Solus Christus - Christ alone. By Christ's finished work on the cross, alone, are we saved.

There is no other mediator (or mediatrix) (1 Timothy 2:5 For there is one God and one mediator between God and men, the man Christ Jesus...

There is no other Redeemer (or redemptress) (Hebrews 9:15 For this reason Christ is the mediator of a new covenant, that those who are called may receive the promised eternal inheritance—now that he has died as a ransom to set them free from the sins committed under the first covenant. )

John Calvin said in the Institutes of the Christian Religion, "Christ stepped in, took the punishment upon himself and bore the judgment due to sinners. With his own blood he expiated the sins which made them enemies of God and thereby satisfied him...we look to Christ alone for divine favour and fatherly love!"
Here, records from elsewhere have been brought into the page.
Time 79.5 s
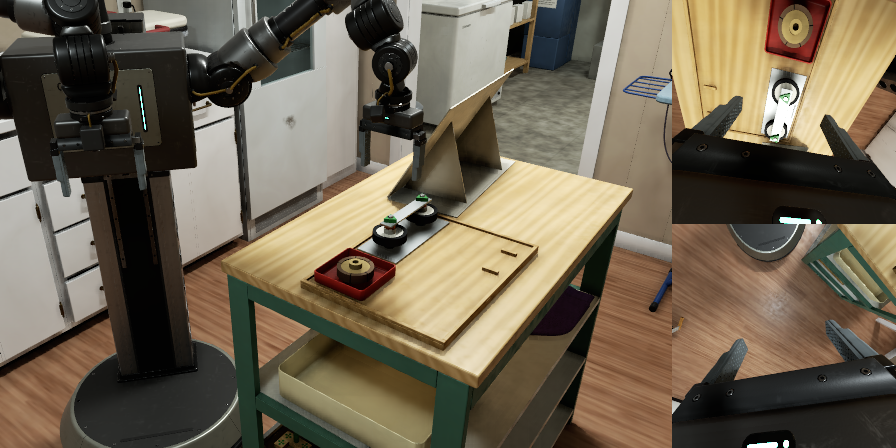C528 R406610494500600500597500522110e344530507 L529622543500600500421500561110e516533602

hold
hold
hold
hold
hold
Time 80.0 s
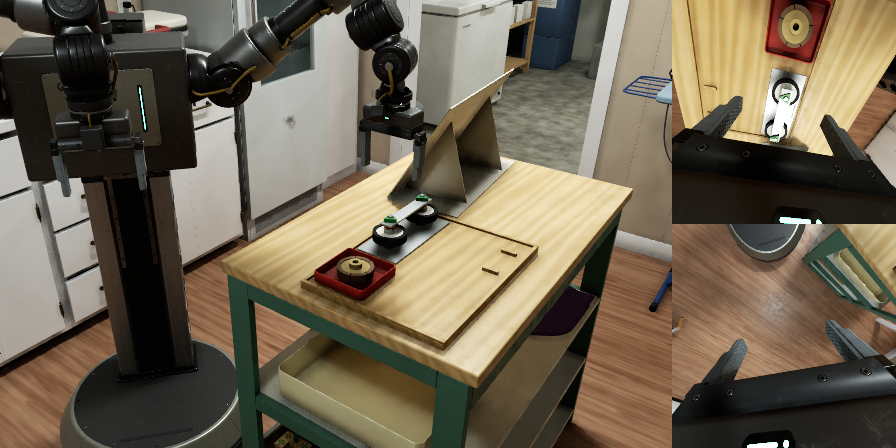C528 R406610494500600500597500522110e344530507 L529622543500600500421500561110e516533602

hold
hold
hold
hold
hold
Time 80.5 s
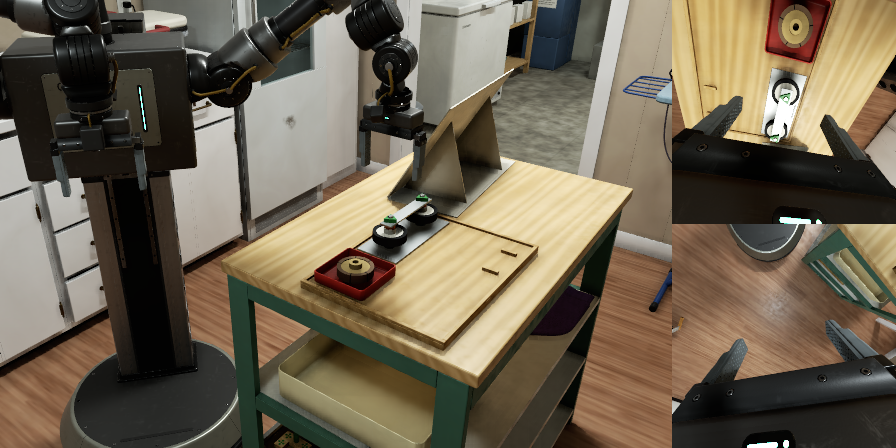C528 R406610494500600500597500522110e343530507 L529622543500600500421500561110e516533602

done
The Heidelberg Catechism, Question 30 asks, "Do such then believe in Jesus the only Saviour who seek their salvation and happiness in saints, in themselves, or anywhere else? They do not; for though they boast of him in words yet in deeds they deny Jesus the only deliverer and Saviour: for one of these two things must be true that either Jesus is not a complete Saviour or that they who by a true faith receive this Saviour must find all things in him necessary to their salvation."